My husband and I married two years. During our wedding planning, my in-laws tried to control every aspect, though hardly contributed financially, or to the planning. My husband conceded to all their demands. I had to also concede through all my tears.
I’m still hurt. I cannot forgive them and I resent my husband for not respecting my wishes.
I recently learned that during our wedding planning, my father-in-law told off my mom and my sister. I now absolutely refuse to associate with my husband’s family.
He feels that he can ignore my family as well, because they shouldn't have told me what his father did.
I cannot look at my wedding pictures and whenever we argue, I remind my husband of what he did. Although he regrets it now, I feel it's too late for us to continue being together because of lack of trust.
My husband’s a great guy and a wonderful father to our ten-month-old son, but I don't know if I can get past the hurt.
Still Fuming
Talk to some single moms raising children from babies, on their own.
Ask a divorce lawyer the financial realities and custody conflicts after a split.
Both conversations should help you grow up and reconsider life with “a great guy and wonderful father.”
The wedding trauma’s in the past. Your marriage is now, and dealing as parents is for the next 20+ years. Running away from him is irresponsible…. unless you make every effort first to stay together.
Get marriage counselling together, NOW. Become a team (crucial for raising your baby) and learn joint strategies to handle family interference on both sides.
Stand together, and you’ll want to stay together.
My boyfriend’s going through a divorce (with two kids). He wants to marry me within the next three years. I’ve never been married.
I have no issues with him paying child support, but hate that he’ll have to pay spousal support, which is unavoidable.
Being kind, and caring, and feeling guilty, the likelihood of him going beyond his spousal support obligations are high (e.g. helping pay her share of a holiday she takes with the kids).
He believes she deserves a certain lifestyle.
I want to insist, "You can't give her any more money than you're legally required to," but obviously that’s crass.
I’m also concerned that he may include her in his will.
After his spousal support obligations are fulfilled, that should be the end of his finances going to her.
I want to accept his responsibilities to his existing family, but have to look out for my best interests, too (especially my retirement).
I want to say, "I won't marry you if she’s in your will.”
How do I handle these concerns?
Practical Views
Are you truly ready to marry a man with financial obligations elsewhere?
If practical concerns are your priority, then a man who helps his parents financially, or a businessman who could conceivably go bankrupt… are also candidates who’d worry you.
Make no “crass” commands.
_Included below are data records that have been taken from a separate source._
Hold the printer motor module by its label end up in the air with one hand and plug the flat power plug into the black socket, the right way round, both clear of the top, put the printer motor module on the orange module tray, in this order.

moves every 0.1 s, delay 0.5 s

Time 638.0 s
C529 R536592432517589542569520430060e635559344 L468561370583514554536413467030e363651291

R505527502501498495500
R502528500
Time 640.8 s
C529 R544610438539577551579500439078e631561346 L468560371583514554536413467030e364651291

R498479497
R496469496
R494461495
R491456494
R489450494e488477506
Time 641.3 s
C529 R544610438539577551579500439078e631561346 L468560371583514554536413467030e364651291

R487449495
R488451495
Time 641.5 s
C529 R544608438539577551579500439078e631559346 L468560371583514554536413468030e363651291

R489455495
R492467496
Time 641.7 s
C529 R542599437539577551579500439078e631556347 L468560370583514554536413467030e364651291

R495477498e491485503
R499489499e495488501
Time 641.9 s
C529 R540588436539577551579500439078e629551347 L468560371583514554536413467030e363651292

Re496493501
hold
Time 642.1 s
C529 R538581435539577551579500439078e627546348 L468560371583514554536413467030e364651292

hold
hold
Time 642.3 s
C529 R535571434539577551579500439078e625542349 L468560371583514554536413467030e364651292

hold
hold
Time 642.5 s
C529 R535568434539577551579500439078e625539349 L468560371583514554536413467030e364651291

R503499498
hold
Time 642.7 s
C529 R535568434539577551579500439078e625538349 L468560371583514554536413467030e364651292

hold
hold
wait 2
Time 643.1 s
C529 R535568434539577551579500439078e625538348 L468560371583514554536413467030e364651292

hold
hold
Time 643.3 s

Ask if his spousal support covers a decent lifestyle or whether he’ll always feel he should fund extras. If so, can he afford these and still have a comparable lifestyle with you?
These are fair questions towards further open conversations and sharing views.
After marriage, his will should include you. However, in case of death while the children are young, he could set up funds for them, which she administers with an executor.
FEEDBACK A female perspective on online dating:
Reader – “I’d dated online, and met the love of my life through one of the popular sites.
“I never found that I was meeting too many guys who were after one thing. I find it really helped a ton to use filters as to who could contact me.
“By putting a word minimum, I could tell who wanted to invest in the time to get to know me, and who just wrote "hey" then typed in random keys to fill the rest of it up.
“Those whose messages were too generic didn't get my time either. People can lie on profiles, but a non-generic long message takes effort that most guys wouldn't take the time to do.
“By the time I met my boyfriend, I wasn't having any problems meeting great men that way. Three years later, we’re planning our future together and never been happier.”
Tip of the day:
How you handle the marriage, not the wedding, is what determines the future.